Inside <TEXT>, the rendered HTML typically presents, in order:

  1. Cover page. The SEC-prescribed cover identifies the registrant by exact legal name, jurisdiction of incorporation, IRS Employer Identification Number, principal executive office address, and telephone number. It states the title and class of the securities issued under Regulation A and the Commission file number (a 24R-xxxxx number assigned on the underlying Form 1-A). The cover also indicates whether the submission is an original current report or an amendment.

  2. Item heading(s) and narrative body. A bold heading introduces each numbered Item being reported, followed by a factual description of the event. Form 1-U defines the following Items:

    The narrative is authored prose, typically a single paragraph to a few pages, and often references attached exhibits that embody the full terms of the underlying transaction (for example a stock purchase agreement or a revised subscription agreement).

  3. Exhibit index (optional). Many filings append an exhibit list that enumerates each attachment using Regulation A exhibit numbering (for example EX1U-2A PLAN OF ACQUIS, EX1U-4 SUBS AGMT, EX1U-6 MAT CTRCT).

  4. Signature block. The filing closes with a dated signature, the printed name of the officer executing on the issuer's behalf, and that officer's title.

Exhibits

Exhibits filed with Form 1-U carry EDGAR type codes in the EX1U-* family (for example EX1U-2A plan of acquisition, EX1U-4 subscription agreement, EX1U-6 material contract), along with generic codes ADD EXHB for additional exhibits and GRAPHIC for images. HTML exhibits are preserved verbatim inside the record folder under their original EDGAR filenames (examples include ex2-1.htm, ex99_1.htm, ex0401.htm, purchaseandsale1.htm). Each exhibit HTML file is itself wrapped in an SGML <DOCUMENT> block whose <TYPE> tag names the exhibit category.
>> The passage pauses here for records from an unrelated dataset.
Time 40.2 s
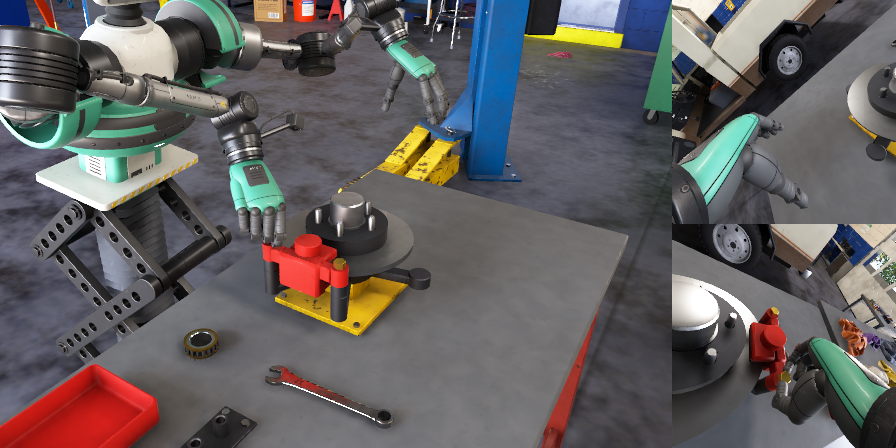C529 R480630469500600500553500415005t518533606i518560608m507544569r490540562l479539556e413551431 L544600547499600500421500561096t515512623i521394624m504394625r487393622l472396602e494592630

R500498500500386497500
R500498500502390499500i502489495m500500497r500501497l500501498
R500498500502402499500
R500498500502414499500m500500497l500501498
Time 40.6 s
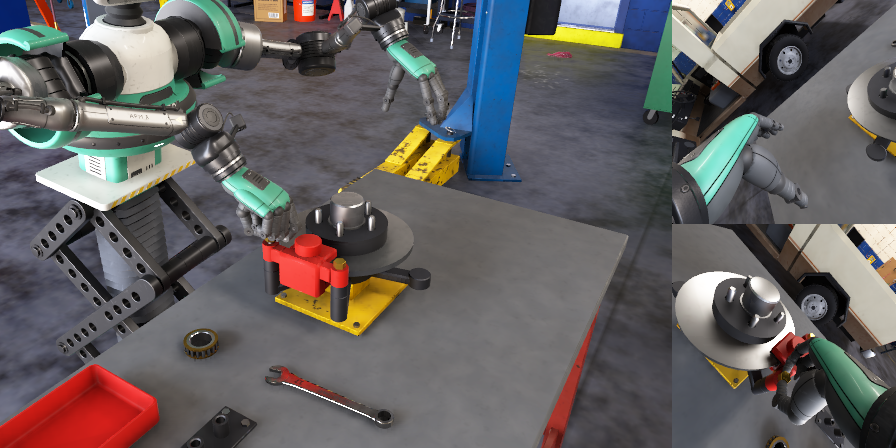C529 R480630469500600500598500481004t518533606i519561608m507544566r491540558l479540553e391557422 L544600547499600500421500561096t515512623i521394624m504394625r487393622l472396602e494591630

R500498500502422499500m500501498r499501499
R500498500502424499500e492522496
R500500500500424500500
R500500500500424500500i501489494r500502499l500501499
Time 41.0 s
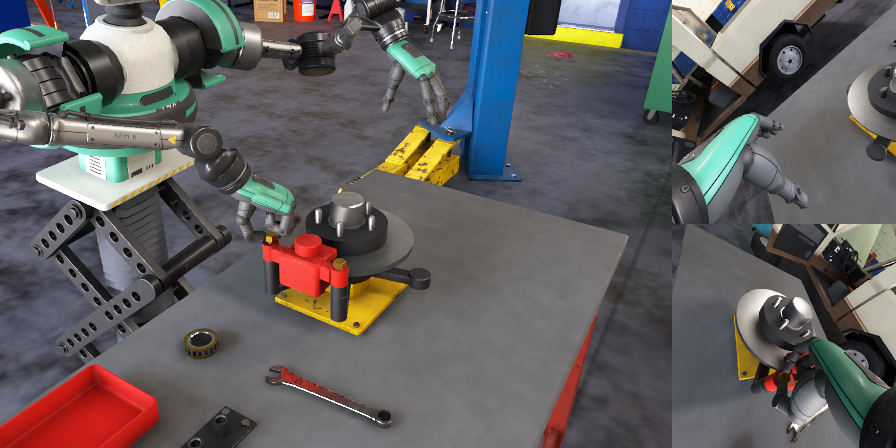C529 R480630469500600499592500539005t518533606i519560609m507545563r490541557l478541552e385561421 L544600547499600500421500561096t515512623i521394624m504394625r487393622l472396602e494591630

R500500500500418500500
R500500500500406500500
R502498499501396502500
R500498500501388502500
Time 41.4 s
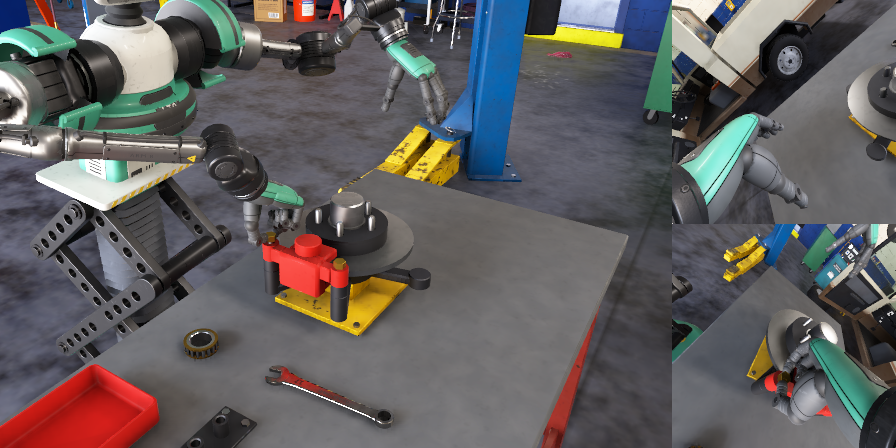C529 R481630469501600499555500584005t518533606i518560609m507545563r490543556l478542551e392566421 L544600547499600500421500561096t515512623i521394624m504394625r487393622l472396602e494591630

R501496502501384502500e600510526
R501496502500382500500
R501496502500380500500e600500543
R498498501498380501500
The substantive content of these exhibits ranges from executed purchase-and-sale agreements and amended subscription agreements to press releases, shareholder letters, and board resolutions.

Included content

A record includes:

  • the metadata.json manifest describing the filing header, filer entities, Item coverage, and complete attachment inventory;
  • the primary Form 1-U or 1-U/A HTML document with its cover page, Item sections, optional exhibit index, and signature block, wrapped in the EDGAR SGML <DOCUMENT> envelope;
  • every HTML exhibit submitted with the filing, preserved under its original EDGAR filename and still wrapped in its own <DOCUMENT> block;
  • any TXT and PDF attachments when the issuer submitted such formats.
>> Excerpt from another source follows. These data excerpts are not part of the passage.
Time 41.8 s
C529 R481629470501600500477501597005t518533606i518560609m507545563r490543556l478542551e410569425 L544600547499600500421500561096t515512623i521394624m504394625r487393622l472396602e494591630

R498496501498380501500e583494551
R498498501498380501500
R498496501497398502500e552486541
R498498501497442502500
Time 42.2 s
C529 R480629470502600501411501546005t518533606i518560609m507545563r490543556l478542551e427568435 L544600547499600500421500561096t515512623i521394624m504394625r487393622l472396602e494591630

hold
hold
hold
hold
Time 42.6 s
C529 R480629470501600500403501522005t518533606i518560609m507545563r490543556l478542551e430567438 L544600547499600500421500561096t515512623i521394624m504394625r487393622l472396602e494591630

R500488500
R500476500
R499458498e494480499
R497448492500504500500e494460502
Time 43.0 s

Excluded or separate content

  • Image exhibits (JPG, PNG, GIF) referenced by the filing are deliberately not materialised inside the ZIP. Their existence is preserved in full: every image remains catalogued in documentFormatFiles with its EDGAR type (typically GRAPHIC), size, description, and absolute sec.gov documentUrl, so the complete attachment inventory is always recoverable even when the binary bytes are not shipped. Filings with image-heavy exhibit sets therefore appear on disk as a small number of HTML files while the manifest enumerates a substantially larger attachment list.
  • The EDGAR-generated .txt submission bundle — a single file concatenating every attachment — is not shipped in the record folder; only its URL is recorded in linkToTxt and as a trailing entry in documentFormatFiles.
  • Structured XBRL instances are rare for Form 1-U; when absent, linkToXbrl and dataFiles are empty.
  • The underlying Form 1-A offering statement, which the Regulation A fileNo (24R-xxxxx) points to, is not part of this dataset.

Variation across time

The Item set has remained stable since adoption: Items 1 through 9 have not been restructured, and no new Items have been added. Consequently, the internal anatomy of a Form 1-U current report — cover page, Item heading, narrative, optional exhibit index, signature — is consistent across the dataset's full span from December 2015 to the present.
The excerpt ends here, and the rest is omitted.